Introduction
Multiplication and division are two important operations in mathematics. We can multiply a number by any number. Similarly, a number can be divided by any number. Two important terms that are related to the multiplication and division of numbers are factors and multiples. Let us learn more about factors of 65.
Definition
A factor of a number is an exact divisor of that number. In other words, a factor of a number is that number that completely divides the number without leaving a remainder. Therefore, factors of 65 would be those numbers that exactly divide the number 65. Let us learn more about these numbers which are factors of 65.
What are the factors of 65?
The factors of the number 65 are – 1, 5, 13 and 65. We can see that there are only 4 factors of the number 65. This means that there are only 4 numbers that divide the number 65 completely without leaving any remainder.
How to verify factors of 65?
Let us now verify the factors of 65.
We shall use the division method for finding the factor of 65
Division by 1
Let us first divide 65 by 1. We know that every number is divisible by 1. So, 1 is a factor of 65. . . . . . . . . . . . . . . . . . . . . ( 1 )
Division by 5
Let us divide 65 by 5. We will have,
65 ÷ 5 = 13
This means that 65 is completely divided by 5 giving a quotient 13 and remainder 0 hence 5 is a factor 13. . . . . . . . . . . . . . . . . . . . . . . . . ( 2 )
So, we have 5 x 13 = 65
Now let us find the factors of 13
Division of 13
We know that 13 is a prime number. This means that there are only two factors of 13, namely 1 and the number 13 itself. Hence, it cannot be further divided into smaller factors. This marks the end of the division for finding the factors of 65. . . . . . . . . . . . . . . . . . . . ( 3 )

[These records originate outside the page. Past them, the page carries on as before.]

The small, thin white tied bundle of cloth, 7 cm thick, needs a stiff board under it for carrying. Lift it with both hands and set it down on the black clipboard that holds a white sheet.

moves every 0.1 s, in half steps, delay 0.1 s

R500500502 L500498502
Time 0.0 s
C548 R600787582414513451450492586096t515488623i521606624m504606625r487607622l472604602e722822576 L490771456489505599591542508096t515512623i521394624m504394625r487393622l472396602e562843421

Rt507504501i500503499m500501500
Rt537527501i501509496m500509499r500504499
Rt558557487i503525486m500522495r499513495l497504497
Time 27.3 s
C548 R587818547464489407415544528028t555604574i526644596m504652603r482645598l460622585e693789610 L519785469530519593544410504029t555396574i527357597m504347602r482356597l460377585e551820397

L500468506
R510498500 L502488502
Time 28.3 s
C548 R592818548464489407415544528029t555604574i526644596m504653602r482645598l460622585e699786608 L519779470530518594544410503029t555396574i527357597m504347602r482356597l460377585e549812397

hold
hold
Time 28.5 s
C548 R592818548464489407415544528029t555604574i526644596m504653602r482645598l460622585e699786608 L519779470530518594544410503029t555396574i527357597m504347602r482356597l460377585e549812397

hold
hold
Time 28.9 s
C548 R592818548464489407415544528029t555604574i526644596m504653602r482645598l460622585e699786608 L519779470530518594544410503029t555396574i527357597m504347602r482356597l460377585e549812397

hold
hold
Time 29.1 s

From ( 1 ), ( 2 ) and ( 3 ), we have,
The factors of 65 are 1, 5, 13 and 65
Using the Divisibility rule for finding the factors of 65
We know that we have a defined set of divisibility rules that allow checking to check whether a number is a factor of another number or not. Let us use these divisibility rules to verify the factors of 65.
| Divisible by | Divisibility Rule | Is 65 divisible by this number? | Reason |
| 2 | If a number is even or a number whose last digit is an even number i.e. 2,4,6,8 including 0, it is always completely divisible by 2. | No | 65 is not an even number |
| 3 | The divisibility rule for 3 states that a number is completely divisible by 3 if the sum of its digits is divisible by 3. | No | 6 + 5 = 11 and 11 is not divisible by 3. |
| 4 | If the last two digits of a number are divisible by 4, then that number is a multiple of 4 and is divisible by 4 completely. | No | 65 only 2 digits which are not divisible by 4, and hence, 65 is not divisible by 4. |
| 5 | Numbers, which last with digits, 0 or 5 are always divisible by 5. | Yes | 65 ends 5 |
| 6 | Numbers which are divisible by both 2 and 3 are divisible by 6. That is, if the last digit of the given number is even and the sum of its digits is a multiple of 3, then the given number is also a multiple of 6. | No | 65 is not divisible by 2 or 3. |
| 7 | The divisibility rule of 7 states that if we get a difference that is also divisible by 7 by subtracting the last digit’s number and 2’s product, then the number is divisible by 7 | No | 65’s last product is 13 which is not divisible by 7 |
| 8 | If the last three digits of a number are divisible by 8, then the number is completely divisible by 8. | No | 65 is not divisible by 8 |
| 9 | The rule for divisibility by 9 is similar to the divisibility rule by 3. That is, if the sum of digits of the number is divisible by 9, then the number itself is divisible by 9. | No | 6 + 5 = 11 and 11 is not divisible by 9. |
| 10 | The divisibility rule for 10 states that any number whose last digit is 0, is divisible by 10. | No | 65 does not end with 0. |
Pairing the Factors of 65
Let us now pair the factors of 65. We know that the factors of 65 are 1, 5, 13 and 65. Now, let us pair these numbers. We know that 1 x 65 = 65 and 5 x 13 = 65. This means that there can be two pairs of factors of 65. These two pairs are ( 1 and 65 ) and ( 5 and 13 ). These pairs of factors of 65 can thus be represented in the below table as –
| Factor of 65 | Pairs of factors of 65 |
| 1, 5, 13 and 65 | First pair – 1 and 65 since 1 x 65 = 65 |
| Second Pair – 5 and 13 since 5 x 13 = 65 |
Now that we know the factors of 65, let us analyse what type of numbers are the factors 65
Prime Factors of 65
We know that a number having only two factors is called a prime number. The two factors are the number 1 and the number itself. For example, consider the number 7. The number 7 has only factors, 1 and the number 7 itself. Therefore, 7 is a prime number. Similarly, the number 11 is also a prime number as it has only two factors, 1 and the number 11 itself. So, does the number 65 have any prime numbers as its factor? Let us find out.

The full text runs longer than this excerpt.